SVT has previously reported that the current social services law means that HVB homes cannot stop young people from bringing weapons and drugs. 

"Tommy", as we can call him, lives in a treatment home, and his mother is part of a group of parents who all have their children at Solgläntan.

Two relapses at the treatment home

They have seen up close how the Social Services Act created problems for their children.

- Integrity is more important than safety, my own son has relapsed twice in the treatment home, says Tommy's mother.

As she sees it, the problem is that the staff are not allowed to search through the young people's bags nor take their mobile phones according to Ivo's new way of working to make the treatment homes comply with the law.

"A nightmare"

But according to the critics, the result has been that the staff cannot stop the young people from bringing weapons and drugs into the home.

- It's a nightmare.

I think he should be better off there than at home.

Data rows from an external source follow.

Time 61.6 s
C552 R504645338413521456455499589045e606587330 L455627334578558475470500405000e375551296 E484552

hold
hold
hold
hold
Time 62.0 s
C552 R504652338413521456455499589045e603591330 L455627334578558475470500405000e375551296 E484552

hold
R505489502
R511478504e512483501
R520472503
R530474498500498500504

I cannot supervise my adult son in the same way as you can in an HVB home.

I want the HVB homes to be given the conditions to carry out the mission they are set to carry out, says the mother.

Hope for a change in the law

Now she is pinning her hopes on the government keeping the promise Social Services Minister Camilla Waltersson Grönvall (M) made in an interview with SVT a few weeks ago, that it is a priority area for the government to change the Social Services Act.

- You don't want a son at home who orders drugs whenever he wants, has debts and who sleeps with a weapon under his pillow.

He needs to be protected from himself, says Tommy's mother.